Machine Learning Notes

2026-01-05

Overview

Here are my notes for CS229, a graduate class in Machine Learning.

Supervised Learning

The thing that distinguishes supervised learning from other machine learning is the fact that there are labels associated with our features.

Regression

In regression we introduce a model that describes a relationship between our features and our outputs. f(x) – our model describes the expected relationship between x and y. In regression our model for a specific training point will output $f(x_i)$. We will also have the actual value for that training point $x_i$, $y_i$. We consider the difference between our model and the output, we call it epsilon i. Our expectation for this error, will be normally distributed with mean 0.

House Example

Suppose you have a dataset of information about houses. For simplicity’s sake, say our data for each house is just the square footage, and our label or output is the price of our output. For this example we have a linear regression model where $$f(x)= w_0 + w_1x, and y_i = w_0 + w_1x_i + \epsilon_i$$. In order to choose the line that best fits our data, we will consider the residual sum of squares(sum of square differences between our prediction and the label), and we choose the parameters w_0 and w_1 that minimize the cost (our RSS). $$min(w_0,w1)\sum_{i=1}^{N}(y_i - [w_0 + w_1x_i])^2$$.

Polynomial regression:

Our data doesn’t look like a simple linear relationship when we plot it. We assume the model is as such, $$y_i = w_0*1 + w_1x_i + w_2x_i^2 + … + w_px_i^p + \epsilon_i$$. Note this is still a linear function on the parameters.

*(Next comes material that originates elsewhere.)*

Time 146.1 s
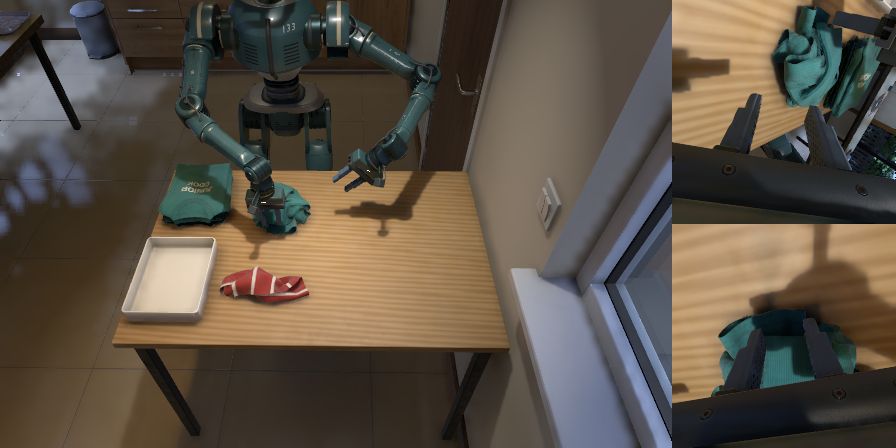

Generic Featurized Linear Regression:

$$y_i = w_0*1 + w_1h_1(x_i) + w_2h_2(x_i) + … + w_ph_p(x_i) + \epsilon_i$$. Where h(x) is some function of our feature. i.e. h(x)=log(beds) * log(baths) where x is now a vector and beds and baths are features. There is an easier way to write the generic model, which instead of writing $$\sum_{j=0}^{D-(num features)}w_jh_j(x_i) + \epsilon_i = w\cdot{h(x_i)} + \epsilon_i$$

inputs v. features

Suppose we have a table of observations where our ith row is observation i and our jth column is feature j. We are given a set of inputs, but we can choose our features – essentially manipulations (h(x)). This feature is a specific transformation of that raw data designed to make the relationship with the output ($y$) easier for a linear model to see.

Matrix Notation

For observation i, $$y_i = \sum_{j=0}^Dw_jh_j(x_i) + \epsilon_i$$. We need to do this over every training point. Suppose our dataset is actually a matrix where the ith row is training point i. Call this matrix $H$. Thus, our vector of observations, y, can be represented as such, $y = H(w) + \epsilon$. Where these variables are vectors and $H$ represents the linear transformation of our observations/features.

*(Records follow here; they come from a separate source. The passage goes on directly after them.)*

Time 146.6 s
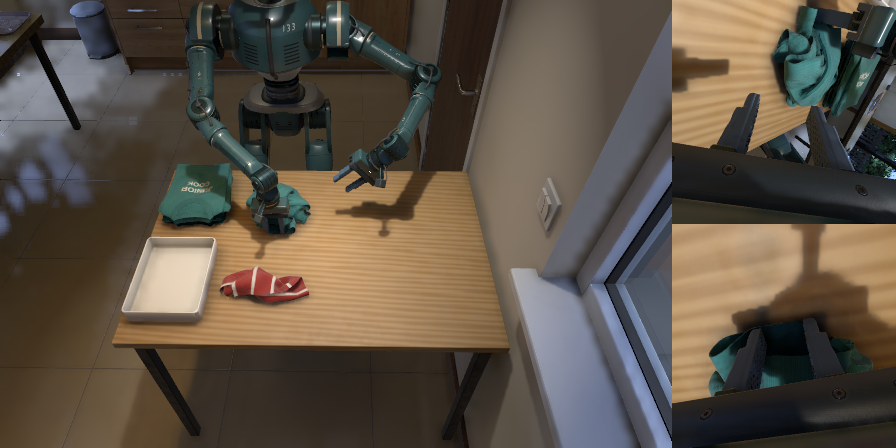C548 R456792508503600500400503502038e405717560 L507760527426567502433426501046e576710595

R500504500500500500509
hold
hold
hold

Some notes about feature generation

If you have no idea what the relationship is, you can just throw in every possible combination and let the math sort it out. This is called Polynomial Expansion.If you have two inputs, $x_1$ and $x_2$, you can “engineer” a massive list of features:$h_1(x) = x_1$ $h_2(x) = x_2$ $h_3(x) = x_1^2$ $h_4(x) = x_2^2$ $h_5(x) = x_1 \cdot x_2$ (This is an interaction term, capturing how two features affect each other). In Deep Learning what happens is we just use the chain rule to look at how our individual features are affecting our estimate, we pick the one that is affecting the estimate the most, and we perform a chain rule to see how the weights in this feature need to be changed to produce the most likely results. We will dive into this later though.